Reproducibility: Define your entire system configuration once, apply it consistently across multiple machines. No more manually clicking through System Preferences or running installation scripts.
Rollbacks: Every system change creates a new "generation." If something breaks, roll back to a previous working state instantly.
Machine-specific configurations: Share common settings across all machines while maintaining machine-specific customizations (home server vs. work laptop).
- System packages: CLI tools, development utilities (installed via Nix)
- GUI applications: Apps like Ghostty, VS Code, Arc browser (via Homebrew integration)
- System preferences: Dock position, Finder settings, keyboard behavior, etc.
- Services: Background daemons (e.g., Docker Compose on home server)
- Fonts: Nerd Fonts for terminal compatibility
# Apply system configuration changes
nix_rebuild
# Update package versions
nix_update
# Both: update packages then rebuild
nix_update && nix_rebuildThe nix_rebuild alias intelligently detects whether you're on a personal or work machine and applies the appropriate configuration automatically.
- Nix-darwin handles: System-wide packages, GUI apps, macOS preferences
- Stow handles: User-level configuration files (shell configs, editor settings, etc.)

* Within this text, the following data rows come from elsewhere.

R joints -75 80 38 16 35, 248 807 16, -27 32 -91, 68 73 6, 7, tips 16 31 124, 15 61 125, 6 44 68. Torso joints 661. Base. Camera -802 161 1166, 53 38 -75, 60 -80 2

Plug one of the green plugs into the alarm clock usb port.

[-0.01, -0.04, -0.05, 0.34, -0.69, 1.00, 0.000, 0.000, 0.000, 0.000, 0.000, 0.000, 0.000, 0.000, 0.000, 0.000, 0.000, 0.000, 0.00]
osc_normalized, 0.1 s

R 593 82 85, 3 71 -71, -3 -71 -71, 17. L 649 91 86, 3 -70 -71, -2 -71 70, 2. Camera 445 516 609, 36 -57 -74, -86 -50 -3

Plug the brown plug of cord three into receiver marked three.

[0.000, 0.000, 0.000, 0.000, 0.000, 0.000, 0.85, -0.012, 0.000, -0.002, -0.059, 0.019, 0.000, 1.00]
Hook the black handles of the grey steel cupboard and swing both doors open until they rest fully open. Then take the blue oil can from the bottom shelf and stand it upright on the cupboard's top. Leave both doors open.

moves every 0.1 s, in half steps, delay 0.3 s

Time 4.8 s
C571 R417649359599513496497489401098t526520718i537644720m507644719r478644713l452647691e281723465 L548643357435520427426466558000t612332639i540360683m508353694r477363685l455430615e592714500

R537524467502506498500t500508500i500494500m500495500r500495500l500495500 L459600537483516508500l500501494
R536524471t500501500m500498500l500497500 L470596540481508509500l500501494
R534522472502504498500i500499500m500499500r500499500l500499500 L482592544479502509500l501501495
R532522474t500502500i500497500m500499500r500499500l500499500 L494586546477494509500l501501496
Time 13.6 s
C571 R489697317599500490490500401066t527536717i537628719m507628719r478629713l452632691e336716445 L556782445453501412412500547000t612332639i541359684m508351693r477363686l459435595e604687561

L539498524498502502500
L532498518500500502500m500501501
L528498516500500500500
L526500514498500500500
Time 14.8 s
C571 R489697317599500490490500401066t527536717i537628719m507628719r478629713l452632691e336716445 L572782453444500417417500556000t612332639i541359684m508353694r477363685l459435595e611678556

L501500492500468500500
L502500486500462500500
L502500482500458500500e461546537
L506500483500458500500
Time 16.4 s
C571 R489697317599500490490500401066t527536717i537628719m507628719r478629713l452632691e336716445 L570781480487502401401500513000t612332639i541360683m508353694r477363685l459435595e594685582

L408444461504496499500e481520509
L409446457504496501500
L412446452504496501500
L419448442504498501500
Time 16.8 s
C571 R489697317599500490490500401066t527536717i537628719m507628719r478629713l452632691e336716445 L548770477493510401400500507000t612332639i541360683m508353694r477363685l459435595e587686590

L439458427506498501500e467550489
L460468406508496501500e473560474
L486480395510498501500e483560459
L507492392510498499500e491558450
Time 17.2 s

This separation means nix-darwin manages what's installed and how the system behaves, while your dotfiles manage how those tools are configured.
For detailed nix-darwin setup, machine configurations, and troubleshooting, see the Nix-darwin README.

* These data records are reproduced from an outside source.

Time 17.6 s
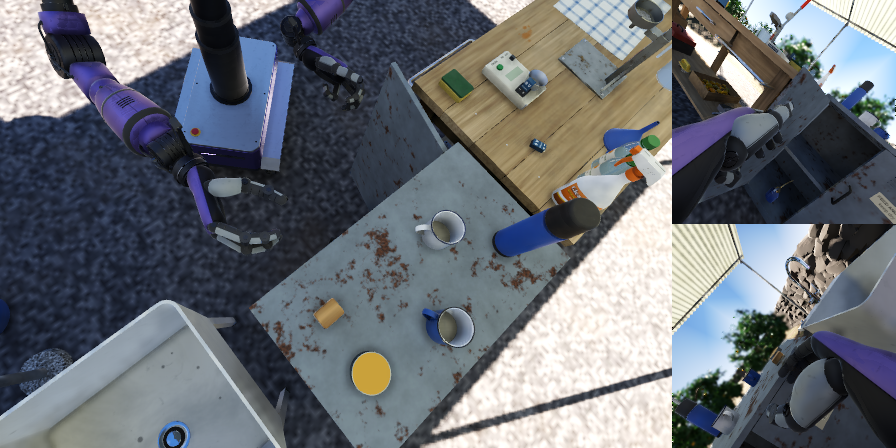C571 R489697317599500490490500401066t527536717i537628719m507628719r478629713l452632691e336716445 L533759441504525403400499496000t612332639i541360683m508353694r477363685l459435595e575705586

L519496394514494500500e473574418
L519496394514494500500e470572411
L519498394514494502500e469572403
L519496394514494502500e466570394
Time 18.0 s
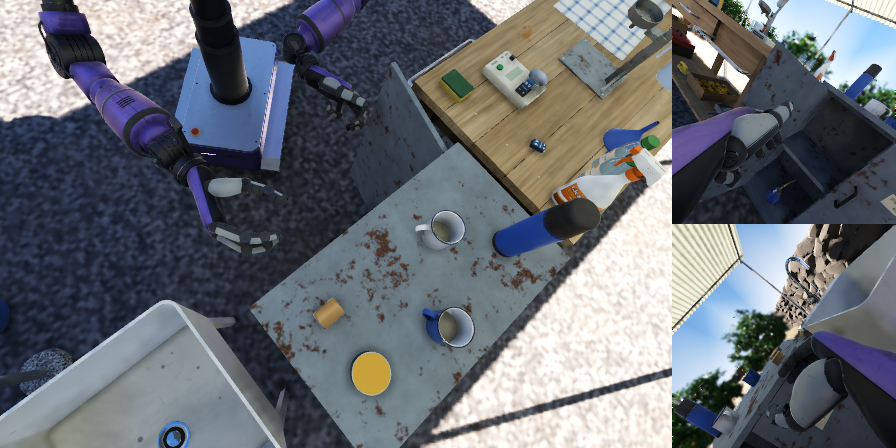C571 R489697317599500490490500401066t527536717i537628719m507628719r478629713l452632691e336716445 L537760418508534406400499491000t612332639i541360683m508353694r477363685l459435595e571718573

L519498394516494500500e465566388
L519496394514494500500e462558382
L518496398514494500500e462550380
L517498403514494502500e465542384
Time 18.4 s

This dotfiles repository is built around several key principles that prioritize maintainability, Unix best practices, and real-world usability.

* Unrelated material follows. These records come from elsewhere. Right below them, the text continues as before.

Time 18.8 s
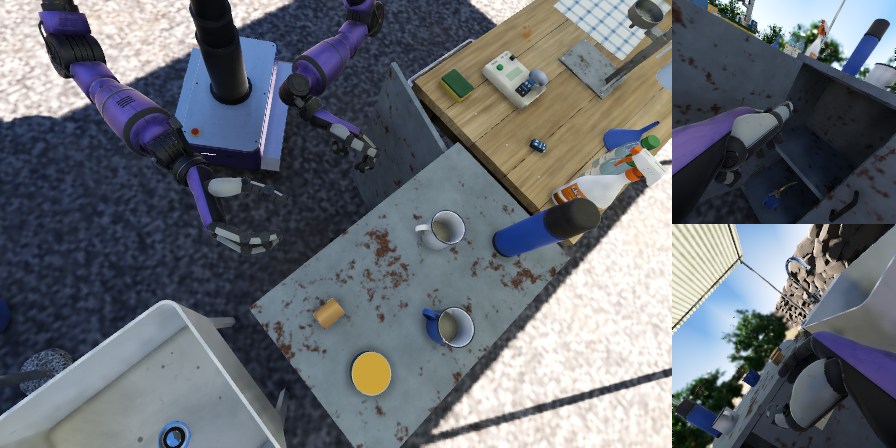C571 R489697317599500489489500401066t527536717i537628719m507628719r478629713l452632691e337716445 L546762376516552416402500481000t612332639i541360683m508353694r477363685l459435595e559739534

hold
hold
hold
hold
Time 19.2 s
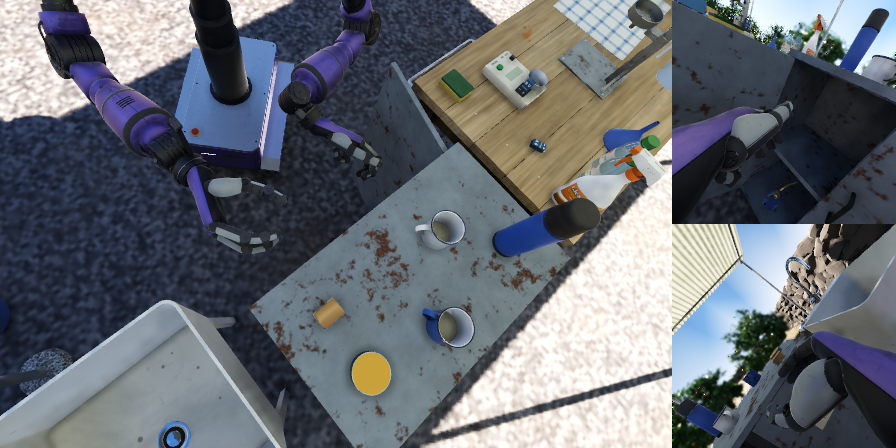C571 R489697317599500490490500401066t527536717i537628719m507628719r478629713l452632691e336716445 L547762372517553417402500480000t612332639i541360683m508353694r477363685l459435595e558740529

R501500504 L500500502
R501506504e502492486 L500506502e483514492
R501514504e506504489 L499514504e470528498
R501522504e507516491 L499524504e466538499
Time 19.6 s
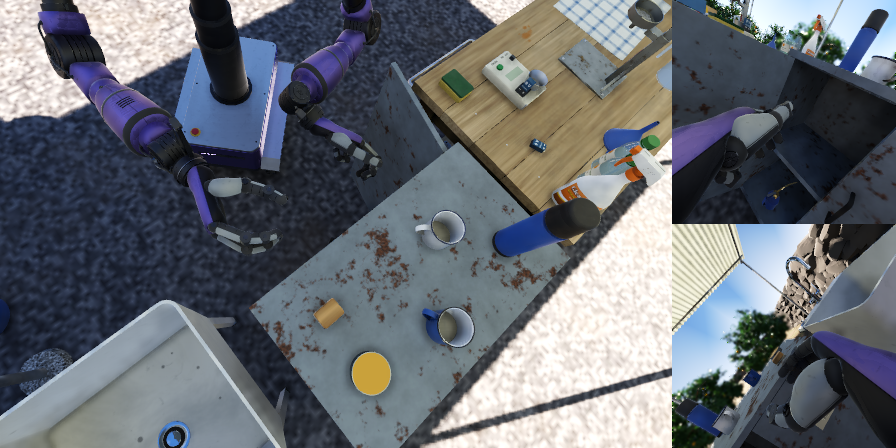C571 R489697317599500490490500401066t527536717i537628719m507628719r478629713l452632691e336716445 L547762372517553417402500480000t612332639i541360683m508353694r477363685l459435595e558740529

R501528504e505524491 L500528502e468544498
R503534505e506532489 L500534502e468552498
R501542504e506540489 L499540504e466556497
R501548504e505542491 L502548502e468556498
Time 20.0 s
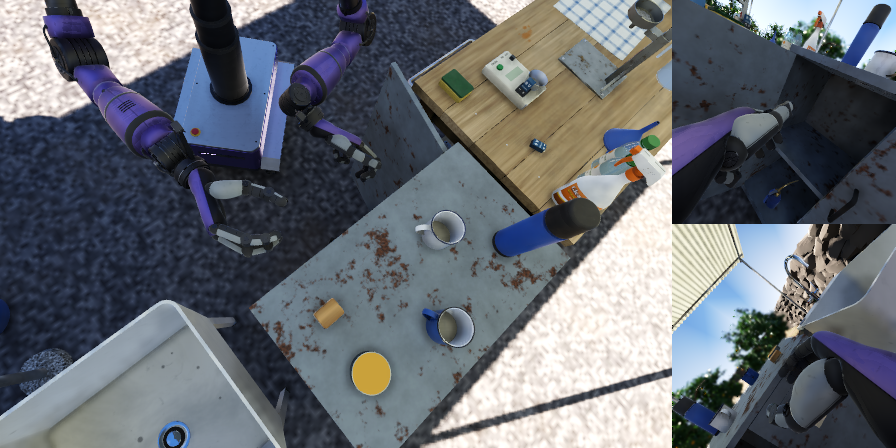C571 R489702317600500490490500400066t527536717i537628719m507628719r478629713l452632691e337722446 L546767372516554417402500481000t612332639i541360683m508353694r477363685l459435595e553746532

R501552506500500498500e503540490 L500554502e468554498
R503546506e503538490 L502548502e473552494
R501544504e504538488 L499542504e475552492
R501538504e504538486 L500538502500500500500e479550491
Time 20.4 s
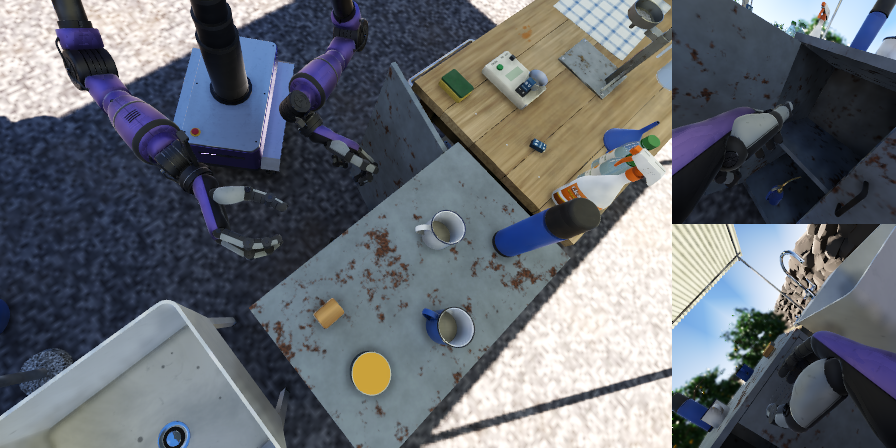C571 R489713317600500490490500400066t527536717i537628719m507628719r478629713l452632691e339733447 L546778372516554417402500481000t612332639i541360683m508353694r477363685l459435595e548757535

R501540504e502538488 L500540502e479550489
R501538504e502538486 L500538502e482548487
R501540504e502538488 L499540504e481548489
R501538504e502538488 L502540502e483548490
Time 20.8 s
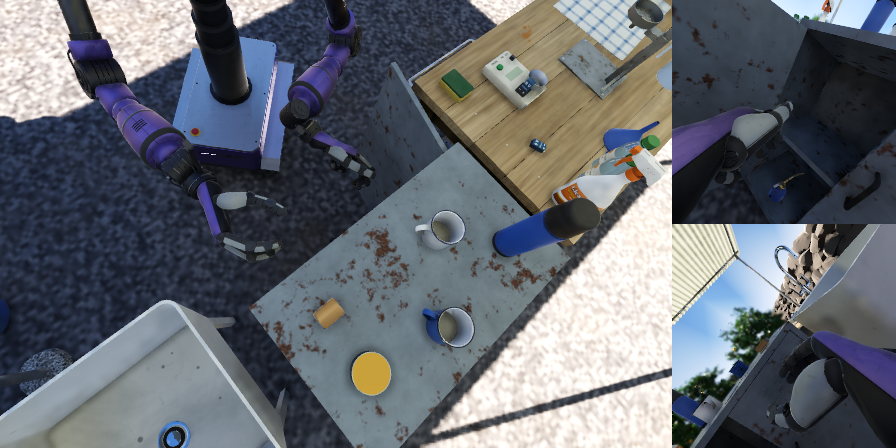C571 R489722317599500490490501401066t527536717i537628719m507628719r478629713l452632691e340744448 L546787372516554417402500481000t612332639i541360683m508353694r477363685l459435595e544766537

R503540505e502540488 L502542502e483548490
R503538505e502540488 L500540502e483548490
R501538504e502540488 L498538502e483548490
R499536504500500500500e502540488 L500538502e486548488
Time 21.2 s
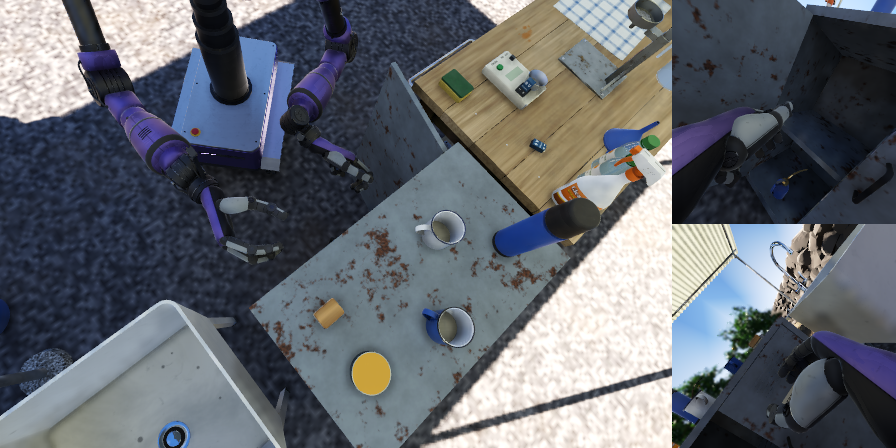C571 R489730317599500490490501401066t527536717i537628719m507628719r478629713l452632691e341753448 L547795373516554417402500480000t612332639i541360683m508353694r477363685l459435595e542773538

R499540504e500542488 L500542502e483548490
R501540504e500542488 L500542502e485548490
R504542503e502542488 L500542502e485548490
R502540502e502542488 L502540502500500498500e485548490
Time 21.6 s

"Files are files" - No complex templating, generation, or build systems. What you see in the repository is exactly what gets deployed. This makes the configuration:
- Debuggable: Easy to trace issues to specific files
- Portable: Works anywhere without special tooling
- Understandable: New contributors can immediately see what's happening
- Reliable: No hidden dependencies or generation failures
The shell configuration follows traditional Unix conventions while acknowledging modern multi-shell workflows:
Traditional Unix Approach:
.profile- POSIX-compliant environment setup (PATH, exports)- Shell-specific rc files - Interactive configuration only
- Proper sourcing hierarchy - Login vs non-login shell handling
Modern Adaptations:
- Shared modules (
.config/shell/) - Eliminate duplication across shells - macOS compatibility - Proper login shell handling
- Multi-shell support - Fish, Zsh, and Bash coexist harmoniously
Why This Matters:
- No duplication: Environment variables and aliases defined once
- Consistency: Same behavior across all shells
- Flexibility: Each shell can leverage its unique features
- Maintainability: Changes propagate automatically
Work/Personal Isolation:
- Public sharing safe - Personal configs can be shared openly
- Private submodule - Work-specific configs stay in company-controlled repository
- Context switching - Different git identities and tool configurations per environment
- Compliance friendly - Meets corporate security requirements
Real-world considerations:
- macOS compatibility - Handle platform-specific shell behavior
- Multiple package managers - Support for the tools actually used (npm, pnpm, bun, cargo, etc.)
- Fallback compatibility - Bash support for systems where Fish/Zsh aren't available
- Tool integration - Configurations work together (tmux + vim navigation, fzf everywhere)
Self-documenting approach:
- Clear file organization - Purpose obvious from structure
- Comprehensive READMEs - Both for humans and AI assistants
- Inline comments - Explain non-obvious decisions
- Philosophy preservation - Guidelines prevent architectural drift
This philosophy ensures the dotfiles remain maintainable and useful as tools, workflows, and requirements evolve over time.